Even aside from the clear limitation on how long this exclusion from Yahweh's assembly was to last, do not assume that that the phrase "as long as you live" in the NIV must refer to all Israelite generations without a limit.  The word forever is how other translations state this part ("for ever" in translations like the KJV), but in no way does this have to mean literally forever.  See Exodus 21:5-6 and even Deuteronomy 15:16-17 in the very same book, which are clearly speaking of at most a particular person's lifetime using this wording, as a servant who declares lifelong commitment to their master/mistress is not said to either have eternal life in this world or remain a perpetual slave in some afterlife in order to continue their servitude.  Then there is Jonah 2:6, where the prophet Jonah's relatively brief time in the ocean before being swallowed by a giant sea creature is called "for ever" or "forever" depending on the translation.  Obviously, neither of these situations involved any sort of unending duration.  The same could be true of Deuteronomy 23 from this alone aside from the boundary of the tenth generation.

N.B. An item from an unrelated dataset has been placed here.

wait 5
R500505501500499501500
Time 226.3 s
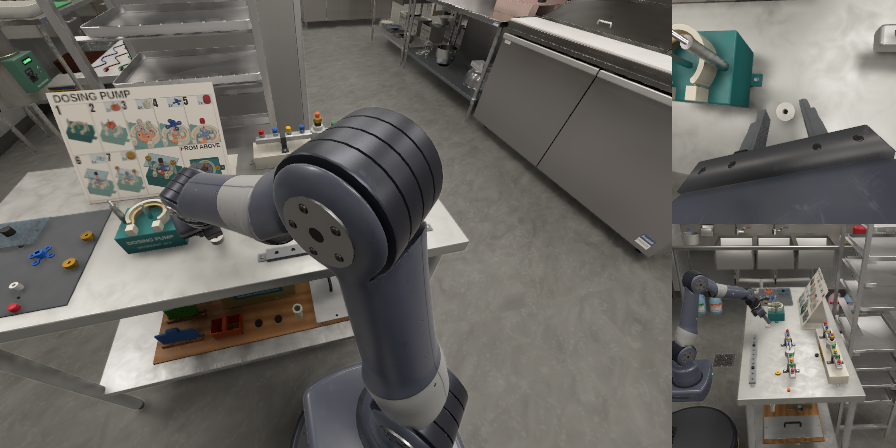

Inside and outside the Bible's teachings, there is simply nothing correct about the philosophical foundations of the stance of Rabbinic Judaism on Moabites and the assembly of Yahweh.  Certain common or historically impactful interpretations of Deuteronomy 23 absolutely contradict both logic and the Bible, including Deuteronomy 23!  The passage teaches nothing racist or sexist.  If it did, that would not make racism or sexism valid.  Logic would render this part of Biblical philosophy false.  Perhaps nothing is in reality good or evil, but logical contradictions cannot be true, and actions that can be done by anyone are by nature good or evil for anyone.  Morality is Biblically universal (Leviticus 20:22-24, Deuteronomy 9:5-6, 18:9-13, and many more): Moabites are not subhuman and do not have more or fewer obligations or human rights than Jews.  Ruth is not an exception to some eternally inferior Moabite status because of her gender and she is not lesser than Israelites because of her ancestry, and David is not an imposter king of Israel because he is descended from her.